7/11/12

"La mayoría de los escritores llevan una doble vida". Paul Auster


La culpa era solo mía. Mi relación con el dinero siempre había sido imperfecta, enigmática, llena de impulsos contradictorios, y ahora pagaba el precio de negarme a adoptar una posición clara al respecto. Desde siempre, mi única ambición había sido escribir. Lo sabía desde los dieciséis o diecisiete años, y nunca me había hecho ilusiones de que podría ganarme la vida escribiendo. El escritor no elige una profesión, como el que se hace médico o policía. No se trata tanto de escoger como de ser escogido, y una vez que se acepta el hecho de que no se vale para otra cosa, hay que estar preparado para recorrer un largo y penoso camino durante el resto de la vida. A menos que se resulte ser un elegido de los dioses y pobre de quien cuente con ello , con escribir no se gana uno la vida, y si se quiere tener un techo sobre la cabeza y no morirse de hambre, habrá que resignarse a hacer otra cosa para pagar los recibos. Yo comprendía todo eso, estaba preparado para ello, no me quejaba. En ese aspecto, tuve una suerte inmensa. No sentía un interés particular por los bienes materiales, y la perspectiva de ser pobre no me asustaba. Lo único que quería era una oportunidad de realizar la obra que sentía en mi interior. 

La mayoría de los escritores llevan una doble vida. Ganan buen dinero en profesiones normales y se las arreglan lo mejor que pueden para escribir por la mañana temprano, a altas horas de la noche, durante el fin de semana, las vacaciones... Otros escritores se dedican a la enseñanza. Ésa es quizá la solución más corriente en la actualidad, y con tantas universidades importantes y facultades de provincias ofreciendo cursos de eso que llaman "talleres de escritura", novelistas y poetas andan continuamente a la greña para pescar clases. ¿Quién puede reprochárselos? El sueldo quizá no sea muy alto, pero se trata de un trabajo fijo y el horario es bueno. 

Mi problema era que no quería llevar una doble vida. No es que no quisiera trabajar, pero la idea de checar en algún sitio de nueve a cinco me dejaba frío, totalmente desprovisto de entusiasmo. Con veintipocos años me sentía demasiado joven para sentar cabeza, demasiado lleno de proyectos para perder el tiempo ganando más dinero del que quería o necesitaba. En el aspecto financiero, sólo pretendía arreglármelas. La vida era barata en aquella época y, como no tenía a nadie a mi cargo, me imaginaba que podría ir pasándola con unos ingresos anuales de unos tres mil dólares... 

...Ya no quería hablar más de libros, quería escribirlos. No me parecía bien, por principio, que un escritor se refugiase en la universidad, rodeándose de personas afines y viviendo demasiado a gusto. Existía un riesgo de autocomplacencia, y una vez que cae en ella, el escritor puede darse por perdido. 

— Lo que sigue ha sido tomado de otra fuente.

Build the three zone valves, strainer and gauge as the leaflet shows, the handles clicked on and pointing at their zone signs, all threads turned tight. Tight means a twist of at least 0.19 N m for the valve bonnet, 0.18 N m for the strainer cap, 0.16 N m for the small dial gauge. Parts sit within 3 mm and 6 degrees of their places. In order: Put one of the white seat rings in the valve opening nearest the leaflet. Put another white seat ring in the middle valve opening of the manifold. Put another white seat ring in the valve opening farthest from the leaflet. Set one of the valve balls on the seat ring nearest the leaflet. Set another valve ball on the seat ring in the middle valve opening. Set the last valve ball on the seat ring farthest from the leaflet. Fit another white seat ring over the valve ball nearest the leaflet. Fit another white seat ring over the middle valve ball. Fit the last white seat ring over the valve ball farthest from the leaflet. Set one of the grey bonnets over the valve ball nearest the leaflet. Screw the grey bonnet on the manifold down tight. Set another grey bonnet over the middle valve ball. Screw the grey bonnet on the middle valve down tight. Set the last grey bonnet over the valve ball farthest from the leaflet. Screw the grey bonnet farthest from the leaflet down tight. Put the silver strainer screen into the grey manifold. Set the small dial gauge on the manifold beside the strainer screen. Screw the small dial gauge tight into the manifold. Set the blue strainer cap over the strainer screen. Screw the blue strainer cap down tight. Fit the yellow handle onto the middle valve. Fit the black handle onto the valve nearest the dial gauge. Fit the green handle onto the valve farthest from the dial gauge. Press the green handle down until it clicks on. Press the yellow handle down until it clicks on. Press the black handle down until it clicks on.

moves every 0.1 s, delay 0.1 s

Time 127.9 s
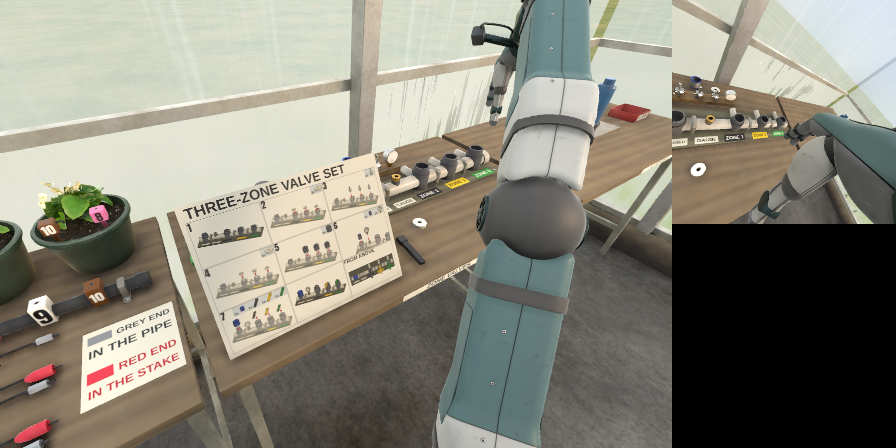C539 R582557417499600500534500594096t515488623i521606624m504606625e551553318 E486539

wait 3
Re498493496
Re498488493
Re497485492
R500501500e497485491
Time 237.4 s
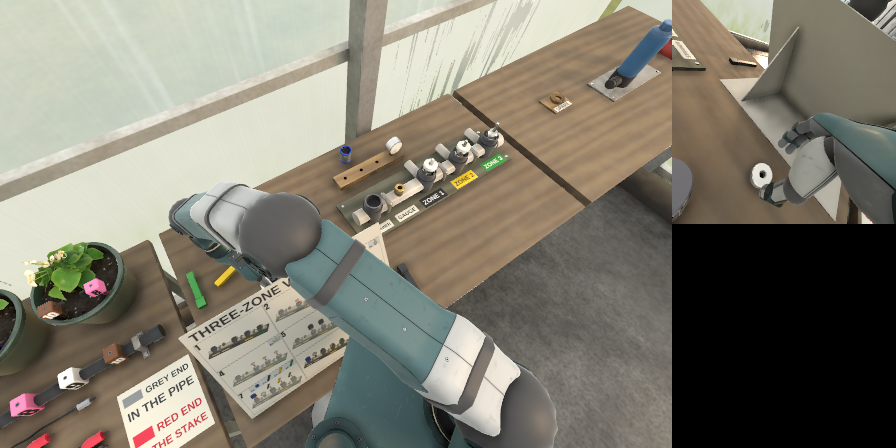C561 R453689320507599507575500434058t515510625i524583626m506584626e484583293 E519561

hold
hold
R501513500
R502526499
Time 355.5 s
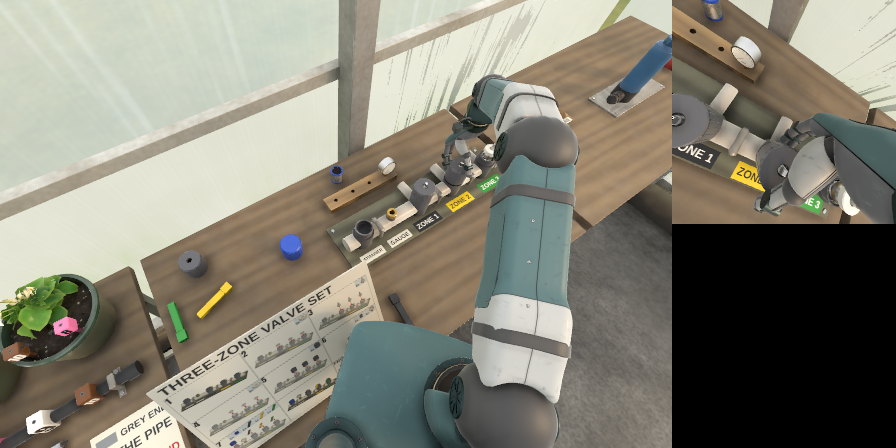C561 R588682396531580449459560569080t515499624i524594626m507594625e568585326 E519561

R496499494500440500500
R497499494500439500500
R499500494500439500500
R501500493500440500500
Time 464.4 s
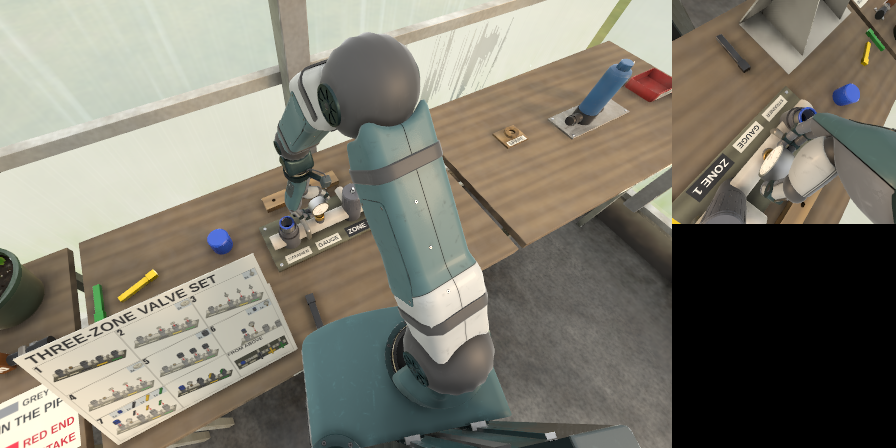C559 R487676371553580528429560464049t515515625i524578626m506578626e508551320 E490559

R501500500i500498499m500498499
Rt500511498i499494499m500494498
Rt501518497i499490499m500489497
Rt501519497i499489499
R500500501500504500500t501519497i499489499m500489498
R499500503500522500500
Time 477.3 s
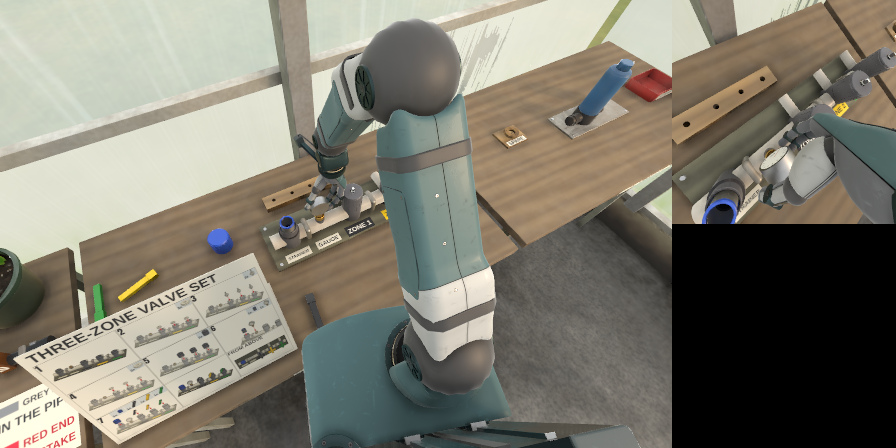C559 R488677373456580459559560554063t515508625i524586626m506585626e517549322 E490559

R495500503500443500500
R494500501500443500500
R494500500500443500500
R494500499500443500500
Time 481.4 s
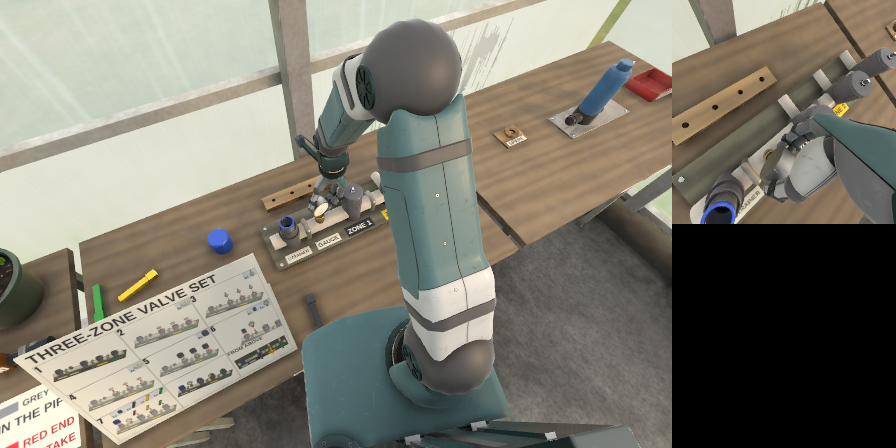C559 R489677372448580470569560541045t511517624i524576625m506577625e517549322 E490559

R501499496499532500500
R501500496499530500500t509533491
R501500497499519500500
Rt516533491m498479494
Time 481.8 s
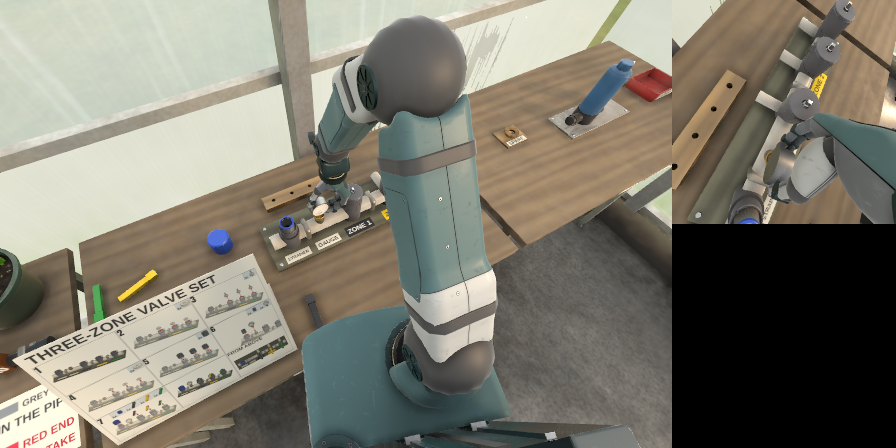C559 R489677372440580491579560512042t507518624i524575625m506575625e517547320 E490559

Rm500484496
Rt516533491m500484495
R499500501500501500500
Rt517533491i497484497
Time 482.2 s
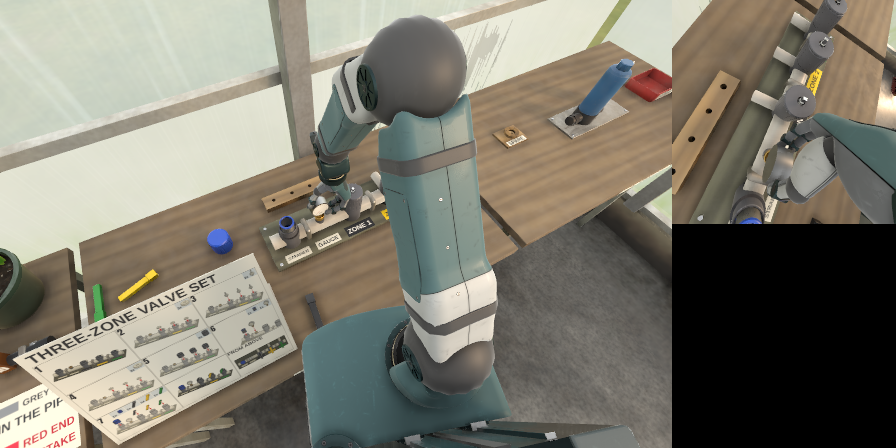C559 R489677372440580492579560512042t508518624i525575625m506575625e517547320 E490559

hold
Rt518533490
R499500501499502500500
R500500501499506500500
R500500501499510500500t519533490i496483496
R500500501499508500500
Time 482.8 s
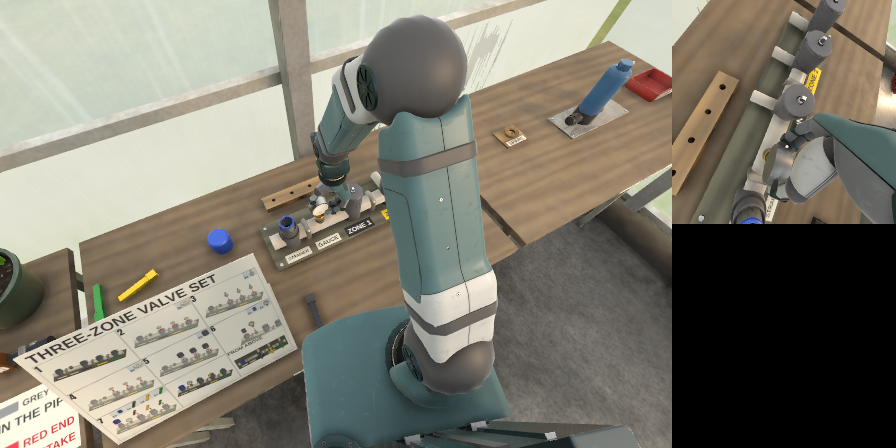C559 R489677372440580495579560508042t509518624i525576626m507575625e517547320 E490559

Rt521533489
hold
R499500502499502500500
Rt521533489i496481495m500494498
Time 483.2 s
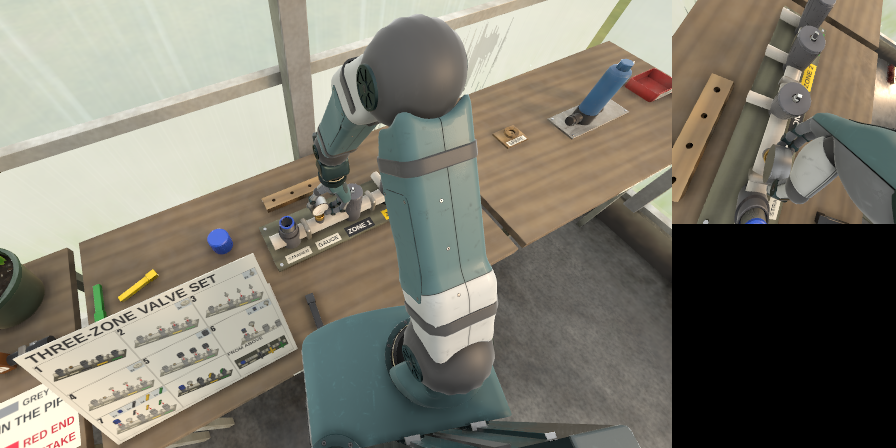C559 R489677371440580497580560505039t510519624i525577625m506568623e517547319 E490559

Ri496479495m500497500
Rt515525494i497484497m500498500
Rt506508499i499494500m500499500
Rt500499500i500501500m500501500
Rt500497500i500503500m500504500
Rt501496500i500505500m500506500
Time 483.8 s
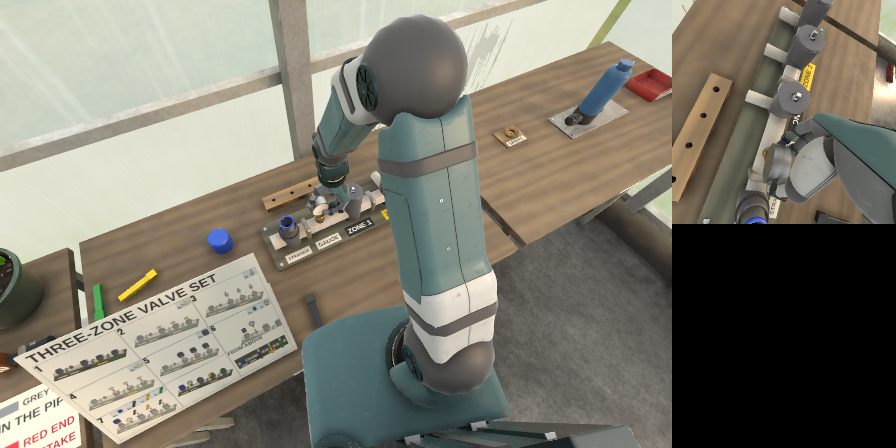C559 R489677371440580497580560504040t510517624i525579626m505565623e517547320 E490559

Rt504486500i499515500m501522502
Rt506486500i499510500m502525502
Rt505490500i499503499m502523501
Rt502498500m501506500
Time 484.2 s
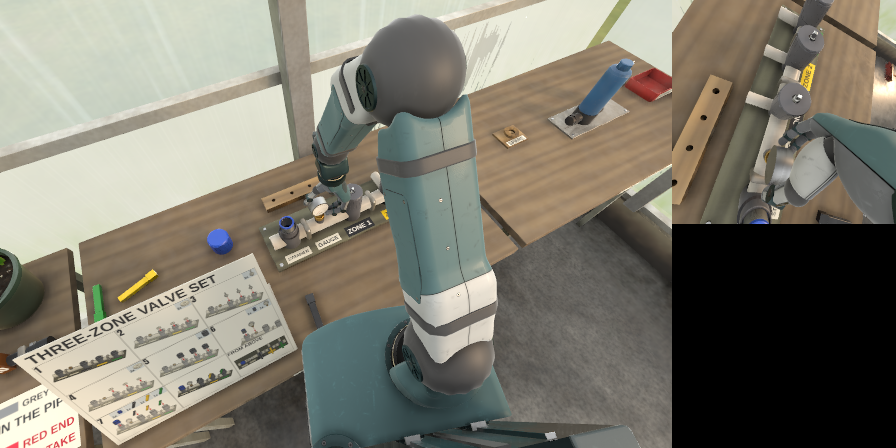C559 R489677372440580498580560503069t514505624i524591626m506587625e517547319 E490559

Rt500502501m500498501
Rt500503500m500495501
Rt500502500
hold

No voy a justificar las decisiones que tomé. Si carecían de sentido práctico, lo cierto era que yo no pretendía serlo. Lo que deseaba eran experiencias nuevas. Ansiaba salir al mundo y ponerme a prueba, pasar de una cosa a otra, explorar todo lo que pudiera. Mientras mantuviese los ojos abiertos, me figuraba que todo lo que pasara sería aprovechable, me enseñaría cosas que ignoraba. Parece una actitud anticuada, y quizá lo fuese. Joven escritor se despide de familia y amigos y sale hacia un destino desconocido para descubrir de qué está hecho. Para bien o para mal, dudo de que me hubiese convenido cualquier actitud. Tenía energía, la cabeza llena ideas y el gusanillo de los viajes. Como el mundo era tan grande, lo último que deseaba era andar con pies de plomo.